Early mornings at the nursery can be hard. I often wonder what the kids are thinking and feeling – I want to stay unconscious a little longer, I just opened my eyes and realized that I’m still here, It smells wrong, This person dressing me has cold fingers. I always walk up the stairs with my hands tucked into my sleeves, trying to make it easier for their warm little bodies to bear my chill.

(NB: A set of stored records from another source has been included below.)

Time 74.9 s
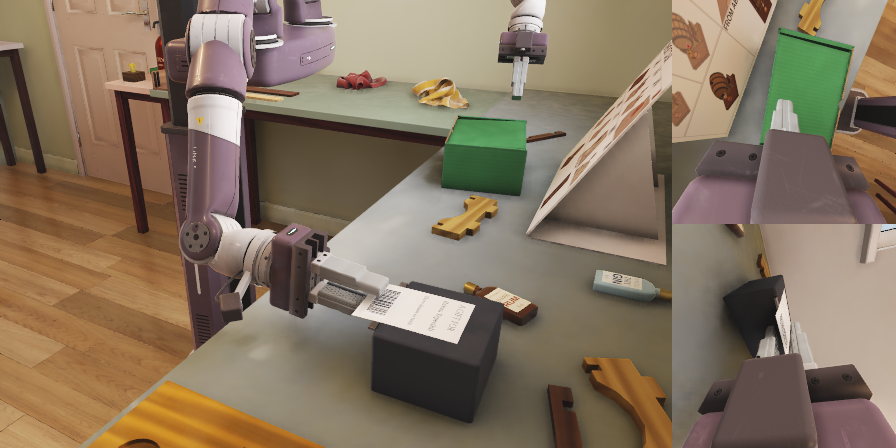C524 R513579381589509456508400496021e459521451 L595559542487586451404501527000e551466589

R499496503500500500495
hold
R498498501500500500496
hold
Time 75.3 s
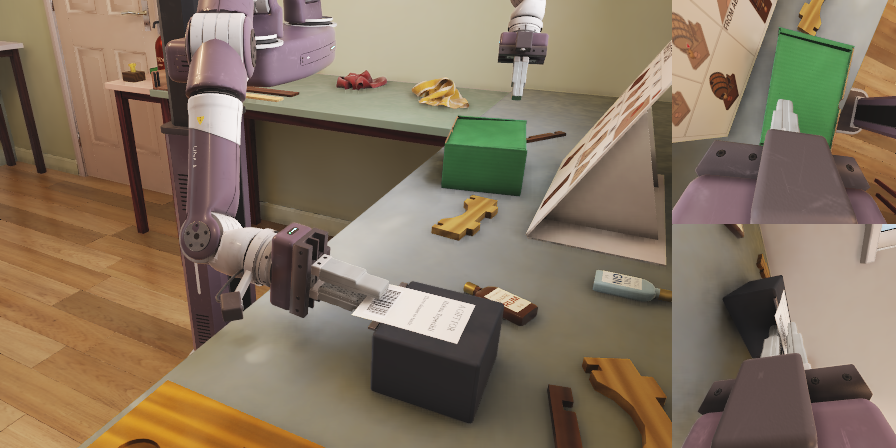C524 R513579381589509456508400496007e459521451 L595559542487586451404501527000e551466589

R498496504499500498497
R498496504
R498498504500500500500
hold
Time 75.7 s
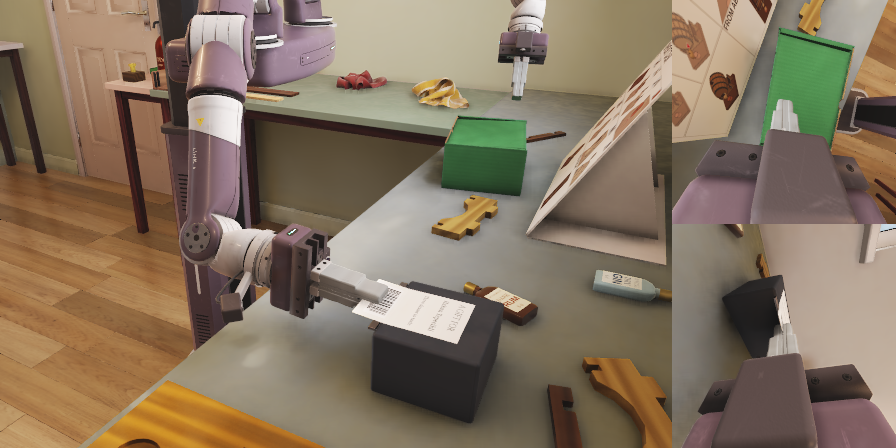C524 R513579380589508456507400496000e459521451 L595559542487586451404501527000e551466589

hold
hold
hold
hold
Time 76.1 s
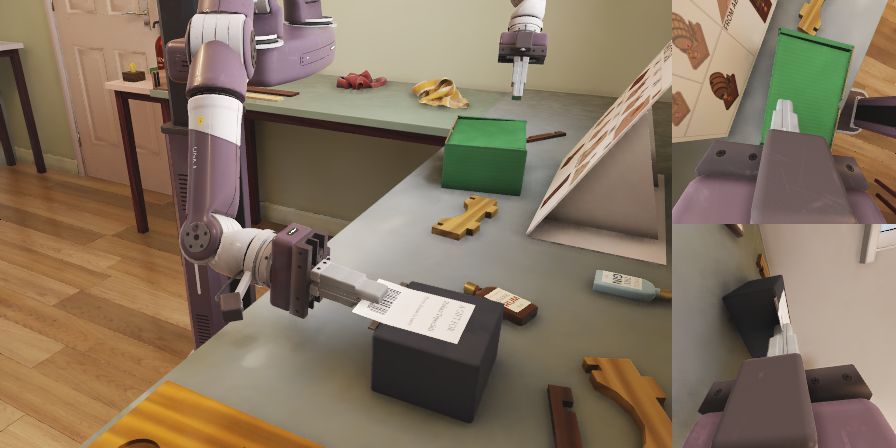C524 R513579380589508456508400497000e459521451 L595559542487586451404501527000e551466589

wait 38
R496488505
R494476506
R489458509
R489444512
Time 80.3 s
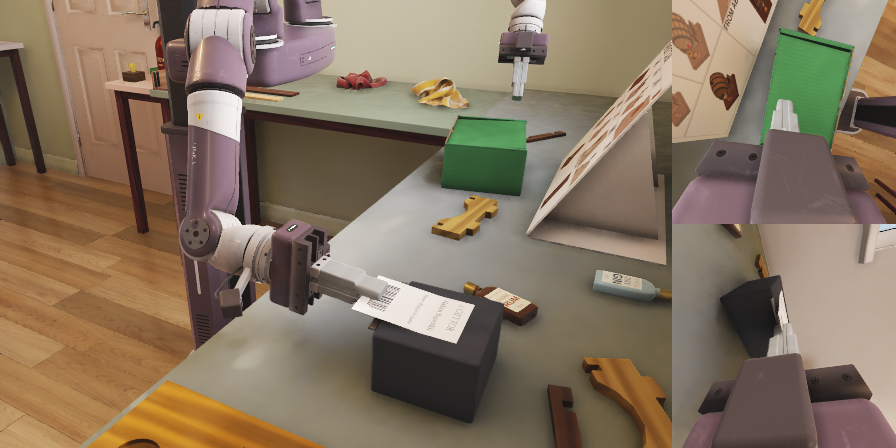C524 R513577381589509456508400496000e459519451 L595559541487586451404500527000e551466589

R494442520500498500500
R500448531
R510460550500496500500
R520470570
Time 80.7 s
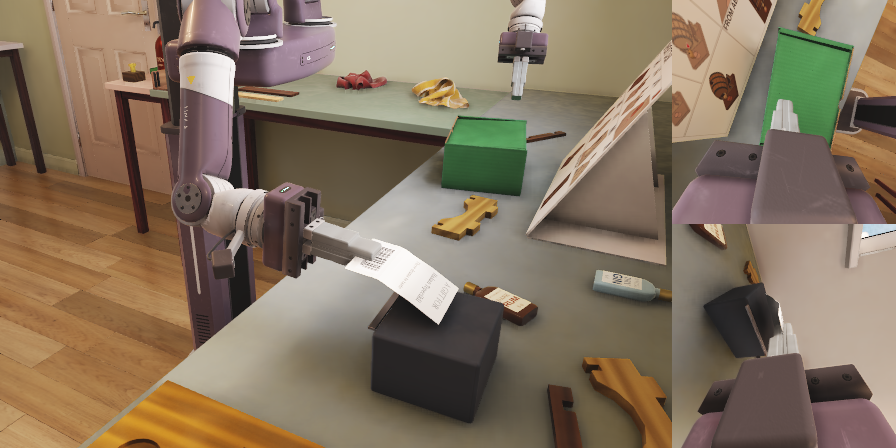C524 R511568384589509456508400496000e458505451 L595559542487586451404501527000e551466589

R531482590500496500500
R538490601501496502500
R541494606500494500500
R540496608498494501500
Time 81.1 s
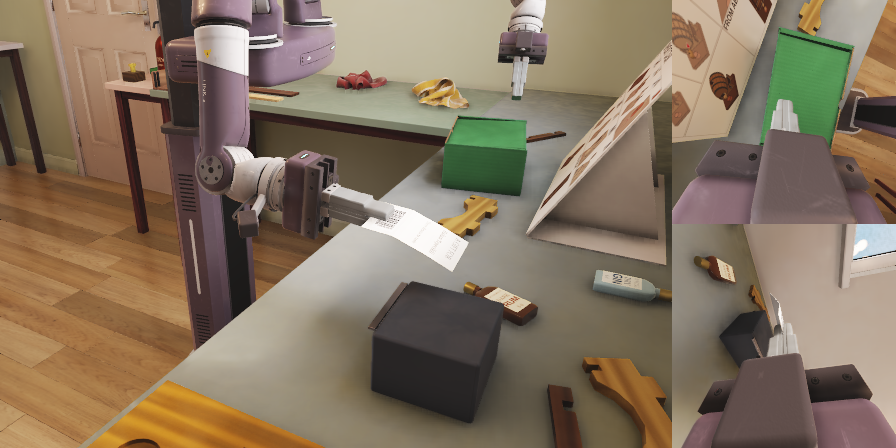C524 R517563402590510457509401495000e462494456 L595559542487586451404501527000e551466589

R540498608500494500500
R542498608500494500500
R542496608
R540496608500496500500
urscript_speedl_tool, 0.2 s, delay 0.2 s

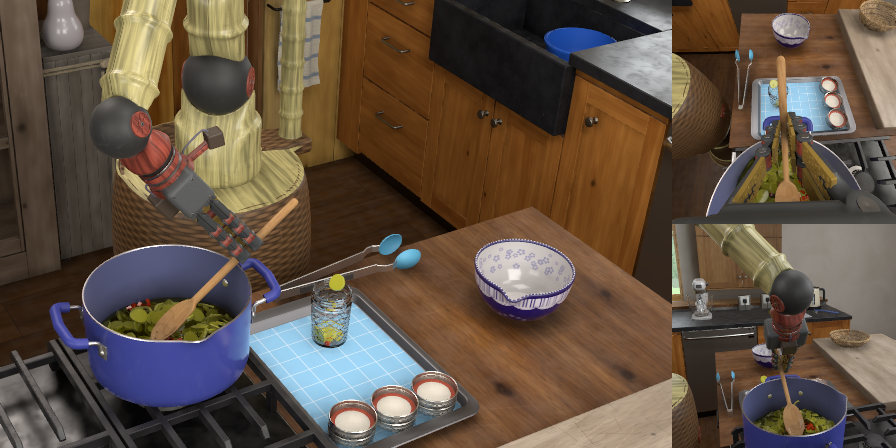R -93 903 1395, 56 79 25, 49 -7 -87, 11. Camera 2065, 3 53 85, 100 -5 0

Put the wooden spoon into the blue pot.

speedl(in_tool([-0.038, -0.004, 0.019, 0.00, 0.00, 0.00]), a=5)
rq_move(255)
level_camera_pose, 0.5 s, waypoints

I was assigned a staff person and given a crying boy and a bundle of clothes. He was sad, so sad, and he kept crying, “mommmmm.” I know, I thought, me too. It’s St. Patrick’s Day and I’d love to be sharing a Jameson with my mom, although you’re a little young for that sort of thing, pal. I leaned in close as I helped him into his shirt and pants, almost whispering the words to “Harrigan,” one of my mom’s March 17th standbys. He calmed down, a little bit. Warm fingers and a whispered song, sometimes they do the trick, I thought.
As I was helping him off the table and toward the next thing he was going to hate (tooth brushing and face washing), the staff person turned to me, speaking very slowly, like a nurse in a senility ward. “That was very good, the way you sang to him. It calmed him dooown,” she said. She made a “down” gesture with her hands, in case she had used too many syllables for me.
I could feel my eyes narrow. She has taken one entire child psychology class, I thought, possibly even two. And she was practicing her skills with the elderly, which was, I realized, me. I kept my eyes down (it goes along well with keeping my mouth shut, I’ve found) and continued with the sad, sad boy.
He had a hard time in the elevator. He had a hard time at breakfast. By the time we got back up the elevator and into the playroom, he looked as if he might shatter. I scooped him up and laid him against me, leaning back in the window seat and trying the song again. He started to feel a little limp, and, just as we were both letting our guard down, I heard scolding being directed my way: “If you hold him like that, then when you leave, he’ll just cry. You have to put him down right now so he can play.”
I looked up at the clock. I was leaving in two hours. He didn’t seem as if playing was on the top of his “to-do” list for today. Couldn’t he have ten minutes, just to be? No. Someone knew better than me, I told myself, and I needed to muster up some humility and do what she was telling me.
The little boy did fine when I let him down, of course. I’m not offering magic, just arms, and the kids always manage, somehow -- I suppose because they have no other option than to just pick up a stuffed animal, or a Spiderman truck, or a storybook, and try to make it through the next five minutes, and then the five minutes after that.
When the wise staffer decided that she would give the crying boy a plastic butterfly to hold when he was sad, accompanied by much opaque explanation on her part, I thought, what about having him hold onto me, I’m right here and ready to go, but I kept quiet.
But I do have an opinion about what usually works, in case anyone ever might ask. What works, I think, is to be broken, and to know it, and to put myself in front of these broken children, as open as I can manage to be, and for us to abide with one another. All around us can be a sea of rules and schedules and the infinite wisdom of petty bureaucrats. But those kids can see my jagged places, and I can see theirs, and sometimes, we get left alone for a little while, just to be together.
That’s how I’ve been managing, for so many years, to keep coming back and presenting myself to the world of crying babies, no matter why they’re crying, and no matter what happens next.